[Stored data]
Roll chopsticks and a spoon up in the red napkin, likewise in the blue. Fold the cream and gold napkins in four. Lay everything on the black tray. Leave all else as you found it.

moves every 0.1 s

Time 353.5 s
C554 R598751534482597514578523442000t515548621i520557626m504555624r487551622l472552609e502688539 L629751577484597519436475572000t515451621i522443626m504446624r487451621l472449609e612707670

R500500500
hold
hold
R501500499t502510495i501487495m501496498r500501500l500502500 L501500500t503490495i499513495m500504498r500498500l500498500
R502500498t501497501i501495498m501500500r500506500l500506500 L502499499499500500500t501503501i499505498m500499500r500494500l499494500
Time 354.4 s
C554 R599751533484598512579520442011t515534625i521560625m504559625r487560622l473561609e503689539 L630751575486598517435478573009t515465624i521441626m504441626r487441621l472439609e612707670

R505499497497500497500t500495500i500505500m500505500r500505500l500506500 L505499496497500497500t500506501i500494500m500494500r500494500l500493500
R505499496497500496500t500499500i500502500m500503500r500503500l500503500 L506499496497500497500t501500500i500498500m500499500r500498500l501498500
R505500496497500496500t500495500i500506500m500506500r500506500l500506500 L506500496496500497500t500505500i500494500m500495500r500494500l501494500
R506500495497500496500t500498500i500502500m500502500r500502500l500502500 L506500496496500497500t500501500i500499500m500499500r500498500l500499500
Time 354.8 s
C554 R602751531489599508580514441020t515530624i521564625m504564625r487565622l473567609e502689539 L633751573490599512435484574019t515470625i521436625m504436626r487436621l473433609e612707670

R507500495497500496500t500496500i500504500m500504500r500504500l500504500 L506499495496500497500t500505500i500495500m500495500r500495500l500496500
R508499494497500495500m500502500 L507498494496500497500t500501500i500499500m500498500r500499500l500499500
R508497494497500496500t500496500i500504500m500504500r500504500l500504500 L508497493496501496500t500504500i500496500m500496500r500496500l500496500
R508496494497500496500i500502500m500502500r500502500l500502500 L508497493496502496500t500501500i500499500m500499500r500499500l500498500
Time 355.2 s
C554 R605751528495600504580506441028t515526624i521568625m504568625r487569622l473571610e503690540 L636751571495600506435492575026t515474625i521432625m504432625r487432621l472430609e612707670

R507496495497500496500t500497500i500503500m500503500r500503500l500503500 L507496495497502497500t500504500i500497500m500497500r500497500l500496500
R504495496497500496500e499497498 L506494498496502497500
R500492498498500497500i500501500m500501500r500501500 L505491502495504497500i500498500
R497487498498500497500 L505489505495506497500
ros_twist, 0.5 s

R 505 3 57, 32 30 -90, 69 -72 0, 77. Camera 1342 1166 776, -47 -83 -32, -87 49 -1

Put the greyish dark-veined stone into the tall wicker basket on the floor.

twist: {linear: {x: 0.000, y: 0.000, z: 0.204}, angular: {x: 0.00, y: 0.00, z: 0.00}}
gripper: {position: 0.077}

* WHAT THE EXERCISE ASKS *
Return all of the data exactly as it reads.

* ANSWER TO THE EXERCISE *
Roll chopsticks and a spoon up in the red napkin, likewise in the blue. Fold the cream and gold napkins in four. Lay everything on the black tray. Leave all else as you found it.

moves every 0.1 s

Time 353.5 s
C554 R598751534482597514578523442000t515548621i520557626m504555624r487551622l472552609e502688539 L629751577484597519436475572000t515451621i522443626m504446624r487451621l472449609e612707670

R500500500
hold
hold
R501500499t502510495i501487495m501496498r500501500l500502500 L501500500t503490495i499513495m500504498r500498500l500498500
R502500498t501497501i501495498m501500500r500506500l500506500 L502499499499500500500t501503501i499505498m500499500r500494500l499494500
Time 354.4 s
C554 R599751533484598512579520442011t515534625i521560625m504559625r487560622l473561609e503689539 L630751575486598517435478573009t515465624i521441626m504441626r487441621l472439609e612707670

R505499497497500497500t500495500i500505500m500505500r500505500l500506500 L505499496497500497500t500506501i500494500m500494500r500494500l500493500
R505499496497500496500t500499500i500502500m500503500r500503500l500503500 L506499496497500497500t501500500i500498500m500499500r500498500l501498500
R505500496497500496500t500495500i500506500m500506500r500506500l500506500 L506500496496500497500t500505500i500494500m500495500r500494500l501494500
R506500495497500496500t500498500i500502500m500502500r500502500l500502500 L506500496496500497500t500501500i500499500m500499500r500498500l500499500
Time 354.8 s
C554 R602751531489599508580514441020t515530624i521564625m504564625r487565622l473567609e502689539 L633751573490599512435484574019t515470625i521436625m504436626r487436621l473433609e612707670

R507500495497500496500t500496500i500504500m500504500r500504500l500504500 L506499495496500497500t500505500i500495500m500495500r500495500l500496500
R508499494497500495500m500502500 L507498494496500497500t500501500i500499500m500498500r500499500l500499500
R508497494497500496500t500496500i500504500m500504500r500504500l500504500 L508497493496501496500t500504500i500496500m500496500r500496500l500496500
R508496494497500496500i500502500m500502500r500502500l500502500 L508497493496502496500t500501500i500499500m500499500r500499500l500498500
Time 355.2 s
C554 R605751528495600504580506441028t515526624i521568625m504568625r487569622l473571610e503690540 L636751571495600506435492575026t515474625i521432625m504432625r487432621l472430609e612707670

R507496495497500496500t500497500i500503500m500503500r500503500l500503500 L507496495497502497500t500504500i500497500m500497500r500497500l500496500
R504495496497500496500e499497498 L506494498496502497500
R500492498498500497500i500501500m500501500r500501500 L505491502495504497500i500498500
R497487498498500497500 L505489505495506497500
ros_twist, 0.5 s

R 505 3 57, 32 30 -90, 69 -72 0, 77. Camera 1342 1166 776, -47 -83 -32, -87 49 -1

Put the greyish dark-veined stone into the tall wicker basket on the floor.

twist: {linear: {x: 0.000, y: 0.000, z: 0.204}, angular: {x: 0.00, y: 0.00, z: 0.00}}
gripper: {position: 0.077}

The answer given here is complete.